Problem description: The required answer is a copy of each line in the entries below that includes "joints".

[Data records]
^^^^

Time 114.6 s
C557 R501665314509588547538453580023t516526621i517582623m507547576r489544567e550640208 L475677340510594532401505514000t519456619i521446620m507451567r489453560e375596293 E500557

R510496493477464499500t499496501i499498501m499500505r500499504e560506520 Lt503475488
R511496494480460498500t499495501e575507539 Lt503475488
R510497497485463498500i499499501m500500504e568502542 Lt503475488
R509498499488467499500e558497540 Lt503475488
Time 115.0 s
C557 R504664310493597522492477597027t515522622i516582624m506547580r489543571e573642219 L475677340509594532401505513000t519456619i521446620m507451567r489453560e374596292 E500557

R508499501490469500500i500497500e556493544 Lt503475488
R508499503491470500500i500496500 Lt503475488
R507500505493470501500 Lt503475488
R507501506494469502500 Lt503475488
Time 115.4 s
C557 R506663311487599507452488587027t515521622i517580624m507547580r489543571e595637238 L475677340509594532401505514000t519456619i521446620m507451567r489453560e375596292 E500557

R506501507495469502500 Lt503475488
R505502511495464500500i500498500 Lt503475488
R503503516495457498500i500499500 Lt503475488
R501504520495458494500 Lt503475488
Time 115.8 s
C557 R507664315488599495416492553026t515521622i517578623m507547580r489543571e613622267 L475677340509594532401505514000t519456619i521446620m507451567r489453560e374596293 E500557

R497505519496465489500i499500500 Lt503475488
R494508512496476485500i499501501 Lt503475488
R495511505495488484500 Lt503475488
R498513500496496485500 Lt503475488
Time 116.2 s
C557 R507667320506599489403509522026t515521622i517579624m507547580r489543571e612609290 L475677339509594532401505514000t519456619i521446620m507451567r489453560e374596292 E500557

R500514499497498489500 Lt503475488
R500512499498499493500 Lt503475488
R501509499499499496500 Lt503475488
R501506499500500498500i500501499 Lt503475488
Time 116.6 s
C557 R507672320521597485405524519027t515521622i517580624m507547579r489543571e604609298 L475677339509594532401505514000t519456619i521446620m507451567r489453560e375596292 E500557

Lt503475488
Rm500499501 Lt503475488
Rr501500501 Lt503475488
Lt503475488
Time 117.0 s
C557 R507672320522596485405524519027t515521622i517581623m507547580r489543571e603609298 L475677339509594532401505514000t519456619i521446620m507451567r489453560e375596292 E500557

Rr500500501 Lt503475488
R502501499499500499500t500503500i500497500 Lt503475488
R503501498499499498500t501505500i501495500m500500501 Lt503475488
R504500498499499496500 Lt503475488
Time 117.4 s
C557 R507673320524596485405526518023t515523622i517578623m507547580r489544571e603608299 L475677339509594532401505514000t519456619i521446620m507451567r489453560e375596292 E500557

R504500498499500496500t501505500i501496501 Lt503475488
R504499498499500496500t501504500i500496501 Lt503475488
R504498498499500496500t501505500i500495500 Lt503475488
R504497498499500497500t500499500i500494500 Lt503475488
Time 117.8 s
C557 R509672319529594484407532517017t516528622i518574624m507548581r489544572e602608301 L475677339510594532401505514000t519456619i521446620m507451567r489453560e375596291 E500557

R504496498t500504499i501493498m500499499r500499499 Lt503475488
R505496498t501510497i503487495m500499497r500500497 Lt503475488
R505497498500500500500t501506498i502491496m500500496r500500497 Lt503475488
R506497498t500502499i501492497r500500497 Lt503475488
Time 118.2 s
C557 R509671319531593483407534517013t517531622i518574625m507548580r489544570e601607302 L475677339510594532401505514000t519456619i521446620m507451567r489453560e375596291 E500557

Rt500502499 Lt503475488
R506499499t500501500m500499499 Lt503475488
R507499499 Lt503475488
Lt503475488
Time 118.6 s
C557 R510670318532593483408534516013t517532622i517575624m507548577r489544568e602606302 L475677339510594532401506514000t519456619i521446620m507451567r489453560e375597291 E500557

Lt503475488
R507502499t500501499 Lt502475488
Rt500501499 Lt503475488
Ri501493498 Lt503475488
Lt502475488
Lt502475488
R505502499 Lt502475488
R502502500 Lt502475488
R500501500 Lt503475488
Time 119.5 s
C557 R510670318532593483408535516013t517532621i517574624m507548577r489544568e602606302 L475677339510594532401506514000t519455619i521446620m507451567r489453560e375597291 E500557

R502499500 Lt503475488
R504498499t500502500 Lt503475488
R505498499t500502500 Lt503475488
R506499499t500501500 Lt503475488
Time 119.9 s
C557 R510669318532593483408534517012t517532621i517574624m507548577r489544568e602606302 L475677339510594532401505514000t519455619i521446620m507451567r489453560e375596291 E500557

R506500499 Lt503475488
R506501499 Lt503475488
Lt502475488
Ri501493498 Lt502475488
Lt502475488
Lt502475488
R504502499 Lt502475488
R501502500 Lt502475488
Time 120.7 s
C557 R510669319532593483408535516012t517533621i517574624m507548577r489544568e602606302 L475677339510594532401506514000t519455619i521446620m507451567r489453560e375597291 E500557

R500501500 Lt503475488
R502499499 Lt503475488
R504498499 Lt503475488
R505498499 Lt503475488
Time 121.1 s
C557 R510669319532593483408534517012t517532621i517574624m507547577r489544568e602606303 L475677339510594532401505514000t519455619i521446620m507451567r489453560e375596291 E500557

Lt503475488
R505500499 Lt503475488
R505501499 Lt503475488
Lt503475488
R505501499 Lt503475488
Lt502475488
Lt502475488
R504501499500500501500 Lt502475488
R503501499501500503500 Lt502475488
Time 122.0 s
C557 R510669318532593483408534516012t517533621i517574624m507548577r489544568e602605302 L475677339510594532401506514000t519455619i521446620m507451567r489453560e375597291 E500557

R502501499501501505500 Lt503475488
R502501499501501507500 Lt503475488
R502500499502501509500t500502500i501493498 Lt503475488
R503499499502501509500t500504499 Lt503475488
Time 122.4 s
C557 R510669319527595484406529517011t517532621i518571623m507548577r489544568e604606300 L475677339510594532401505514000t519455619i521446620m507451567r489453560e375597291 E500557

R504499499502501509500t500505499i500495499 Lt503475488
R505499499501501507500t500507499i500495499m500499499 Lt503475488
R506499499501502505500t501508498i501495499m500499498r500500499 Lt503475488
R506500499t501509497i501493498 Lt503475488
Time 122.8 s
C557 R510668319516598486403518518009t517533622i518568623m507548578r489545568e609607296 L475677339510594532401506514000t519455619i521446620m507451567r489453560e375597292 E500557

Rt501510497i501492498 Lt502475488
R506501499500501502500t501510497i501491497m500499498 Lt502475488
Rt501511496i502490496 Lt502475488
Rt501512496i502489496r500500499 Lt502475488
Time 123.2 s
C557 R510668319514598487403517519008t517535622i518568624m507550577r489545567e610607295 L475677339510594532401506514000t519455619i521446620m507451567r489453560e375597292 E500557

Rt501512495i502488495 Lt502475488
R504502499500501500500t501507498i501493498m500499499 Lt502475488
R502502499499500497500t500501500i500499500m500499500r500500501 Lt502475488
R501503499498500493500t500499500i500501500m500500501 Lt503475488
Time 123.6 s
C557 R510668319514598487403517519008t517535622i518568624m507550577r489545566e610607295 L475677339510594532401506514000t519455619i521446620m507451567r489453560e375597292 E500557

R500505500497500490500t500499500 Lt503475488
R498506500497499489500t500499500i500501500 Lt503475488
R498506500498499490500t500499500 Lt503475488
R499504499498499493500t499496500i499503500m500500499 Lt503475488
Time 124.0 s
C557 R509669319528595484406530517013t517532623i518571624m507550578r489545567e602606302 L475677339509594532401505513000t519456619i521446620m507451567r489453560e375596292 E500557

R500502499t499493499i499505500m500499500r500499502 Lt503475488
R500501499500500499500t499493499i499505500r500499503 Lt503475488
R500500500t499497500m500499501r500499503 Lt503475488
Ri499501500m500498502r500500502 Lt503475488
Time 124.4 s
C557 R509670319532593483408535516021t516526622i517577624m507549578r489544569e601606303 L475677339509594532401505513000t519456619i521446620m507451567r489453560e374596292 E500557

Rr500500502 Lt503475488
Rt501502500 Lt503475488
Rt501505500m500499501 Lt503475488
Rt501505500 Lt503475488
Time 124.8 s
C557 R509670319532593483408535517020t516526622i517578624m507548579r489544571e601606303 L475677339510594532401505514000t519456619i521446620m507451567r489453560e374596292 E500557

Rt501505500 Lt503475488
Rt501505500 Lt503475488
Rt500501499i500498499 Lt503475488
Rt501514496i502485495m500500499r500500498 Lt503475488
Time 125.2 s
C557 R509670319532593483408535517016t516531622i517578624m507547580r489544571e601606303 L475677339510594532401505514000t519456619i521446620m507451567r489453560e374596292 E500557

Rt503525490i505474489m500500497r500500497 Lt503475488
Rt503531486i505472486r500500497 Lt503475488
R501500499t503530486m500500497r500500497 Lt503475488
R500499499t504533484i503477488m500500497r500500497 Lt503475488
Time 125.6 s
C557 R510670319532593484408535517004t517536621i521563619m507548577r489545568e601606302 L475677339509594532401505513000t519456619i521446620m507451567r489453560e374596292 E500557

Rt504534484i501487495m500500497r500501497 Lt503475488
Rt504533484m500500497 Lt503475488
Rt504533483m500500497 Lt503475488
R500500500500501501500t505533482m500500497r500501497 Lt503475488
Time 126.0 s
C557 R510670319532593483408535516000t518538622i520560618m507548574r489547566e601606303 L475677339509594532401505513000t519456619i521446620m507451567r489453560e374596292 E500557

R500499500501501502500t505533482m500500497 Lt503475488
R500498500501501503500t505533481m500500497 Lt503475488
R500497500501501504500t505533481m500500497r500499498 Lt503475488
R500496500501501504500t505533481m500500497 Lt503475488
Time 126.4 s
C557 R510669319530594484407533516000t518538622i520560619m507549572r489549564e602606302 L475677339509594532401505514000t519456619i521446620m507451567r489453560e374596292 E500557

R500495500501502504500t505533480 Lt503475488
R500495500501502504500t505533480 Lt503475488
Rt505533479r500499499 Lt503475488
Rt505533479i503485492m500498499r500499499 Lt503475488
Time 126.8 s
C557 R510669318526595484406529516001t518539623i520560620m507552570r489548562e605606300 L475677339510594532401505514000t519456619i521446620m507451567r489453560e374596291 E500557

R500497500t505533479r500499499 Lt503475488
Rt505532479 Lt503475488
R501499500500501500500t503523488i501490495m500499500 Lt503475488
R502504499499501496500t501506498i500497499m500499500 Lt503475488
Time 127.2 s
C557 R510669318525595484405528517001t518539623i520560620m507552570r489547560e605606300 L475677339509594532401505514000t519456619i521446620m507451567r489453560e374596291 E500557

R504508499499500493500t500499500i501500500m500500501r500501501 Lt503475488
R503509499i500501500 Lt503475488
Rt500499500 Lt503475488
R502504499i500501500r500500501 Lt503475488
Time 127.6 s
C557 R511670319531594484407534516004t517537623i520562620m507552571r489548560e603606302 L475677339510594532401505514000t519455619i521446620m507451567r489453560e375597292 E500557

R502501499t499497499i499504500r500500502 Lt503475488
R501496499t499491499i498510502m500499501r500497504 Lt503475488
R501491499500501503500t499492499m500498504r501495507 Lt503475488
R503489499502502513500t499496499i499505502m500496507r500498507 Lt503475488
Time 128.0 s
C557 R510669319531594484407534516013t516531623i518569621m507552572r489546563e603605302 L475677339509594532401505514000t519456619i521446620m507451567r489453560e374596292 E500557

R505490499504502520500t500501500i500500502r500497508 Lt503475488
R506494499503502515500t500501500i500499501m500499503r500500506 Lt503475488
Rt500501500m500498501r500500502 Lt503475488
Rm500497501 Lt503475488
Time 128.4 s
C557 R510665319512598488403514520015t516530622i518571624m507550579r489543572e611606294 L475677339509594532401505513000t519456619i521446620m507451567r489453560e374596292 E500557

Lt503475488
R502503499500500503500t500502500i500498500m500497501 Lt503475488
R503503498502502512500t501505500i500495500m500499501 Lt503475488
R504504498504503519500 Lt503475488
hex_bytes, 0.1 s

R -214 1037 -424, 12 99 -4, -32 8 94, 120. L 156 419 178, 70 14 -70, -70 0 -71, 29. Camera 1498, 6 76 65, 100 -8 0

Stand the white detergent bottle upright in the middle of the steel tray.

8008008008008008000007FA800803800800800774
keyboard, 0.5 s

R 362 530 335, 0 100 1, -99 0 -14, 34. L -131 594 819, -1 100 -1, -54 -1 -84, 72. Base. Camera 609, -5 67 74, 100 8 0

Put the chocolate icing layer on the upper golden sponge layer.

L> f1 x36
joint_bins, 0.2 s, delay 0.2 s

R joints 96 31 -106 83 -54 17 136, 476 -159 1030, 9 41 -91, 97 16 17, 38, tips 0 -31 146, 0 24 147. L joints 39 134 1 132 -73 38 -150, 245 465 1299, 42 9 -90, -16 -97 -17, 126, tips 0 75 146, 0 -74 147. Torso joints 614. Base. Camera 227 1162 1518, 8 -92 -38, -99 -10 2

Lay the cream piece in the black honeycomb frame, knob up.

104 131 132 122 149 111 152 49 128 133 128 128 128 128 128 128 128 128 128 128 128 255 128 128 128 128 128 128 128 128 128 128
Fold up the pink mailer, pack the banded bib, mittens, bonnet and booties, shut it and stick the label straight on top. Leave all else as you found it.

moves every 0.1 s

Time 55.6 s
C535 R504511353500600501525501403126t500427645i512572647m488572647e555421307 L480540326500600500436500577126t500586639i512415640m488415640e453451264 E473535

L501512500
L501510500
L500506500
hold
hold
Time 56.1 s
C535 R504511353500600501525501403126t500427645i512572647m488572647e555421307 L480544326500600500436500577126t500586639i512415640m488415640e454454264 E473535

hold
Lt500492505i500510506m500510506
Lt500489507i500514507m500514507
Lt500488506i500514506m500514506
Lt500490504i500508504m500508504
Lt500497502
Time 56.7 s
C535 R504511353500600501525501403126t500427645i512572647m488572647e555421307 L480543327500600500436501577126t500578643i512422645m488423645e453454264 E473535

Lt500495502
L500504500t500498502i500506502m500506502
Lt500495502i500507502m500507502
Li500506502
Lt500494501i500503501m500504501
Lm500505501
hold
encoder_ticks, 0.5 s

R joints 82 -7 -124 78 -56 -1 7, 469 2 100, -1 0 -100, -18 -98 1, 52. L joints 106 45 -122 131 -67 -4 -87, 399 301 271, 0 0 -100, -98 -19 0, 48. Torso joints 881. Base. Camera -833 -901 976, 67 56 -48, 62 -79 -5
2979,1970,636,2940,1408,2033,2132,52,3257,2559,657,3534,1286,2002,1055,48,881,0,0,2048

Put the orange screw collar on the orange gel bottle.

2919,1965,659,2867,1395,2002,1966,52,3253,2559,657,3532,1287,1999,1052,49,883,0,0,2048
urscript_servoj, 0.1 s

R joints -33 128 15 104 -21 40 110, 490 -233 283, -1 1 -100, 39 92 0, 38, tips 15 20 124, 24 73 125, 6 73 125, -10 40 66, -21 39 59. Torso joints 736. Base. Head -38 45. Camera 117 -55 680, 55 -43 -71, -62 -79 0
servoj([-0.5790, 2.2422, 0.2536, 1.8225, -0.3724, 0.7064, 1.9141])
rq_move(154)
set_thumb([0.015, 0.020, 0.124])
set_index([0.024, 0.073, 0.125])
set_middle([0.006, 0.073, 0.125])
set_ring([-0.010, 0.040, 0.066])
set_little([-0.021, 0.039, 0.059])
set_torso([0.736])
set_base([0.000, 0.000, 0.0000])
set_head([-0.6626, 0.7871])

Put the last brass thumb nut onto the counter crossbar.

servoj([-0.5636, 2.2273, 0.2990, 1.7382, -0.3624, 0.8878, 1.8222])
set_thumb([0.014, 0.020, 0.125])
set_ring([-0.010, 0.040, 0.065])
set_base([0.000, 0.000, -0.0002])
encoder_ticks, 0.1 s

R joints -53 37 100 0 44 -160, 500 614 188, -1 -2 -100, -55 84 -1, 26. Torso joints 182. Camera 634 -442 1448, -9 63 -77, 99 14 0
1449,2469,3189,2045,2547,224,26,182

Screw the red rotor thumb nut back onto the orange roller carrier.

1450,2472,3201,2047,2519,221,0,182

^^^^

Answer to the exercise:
R joints 96 31 -106 83 -54 17 136, 476 -159 1030, 9 41 -91, 97 16 17, 38, tips 0 -31 146, 0 24 147. L joints 39 134 1 132 -73 38 -150, 245 465 1299, 42 9 -90, -16 -97 -17, 126, tips 0 75 146, 0 -74 147. Torso joints 614. Base. Camera 227 1162 1518, 8 -92 -38, -99 -10 2
R joints 82 -7 -124 78 -56 -1 7, 469 2 100, -1 0 -100, -18 -98 1, 52. L joints 106 45 -122 131 -67 -4 -87, 399 301 271, 0 0 -100, -98 -19 0, 48. Torso joints 881. Base. Camera -833 -901 976, 67 56 -48, 62 -79 -5
R joints -33 128 15 104 -21 40 110, 490 -233 283, -1 1 -100, 39 92 0, 38, tips 15 20 124, 24 73 125, 6 73 125, -10 40 66, -21 39 59. Torso joints 736. Base. Head -38 45. Camera 117 -55 680, 55 -43 -71, -62 -79 0
R joints -53 37 100 0 44 -160, 500 614 188, -1 -2 -100, -55 84 -1, 26. Torso joints 182. Camera 634 -442 1448, -9 63 -77, 99 14 0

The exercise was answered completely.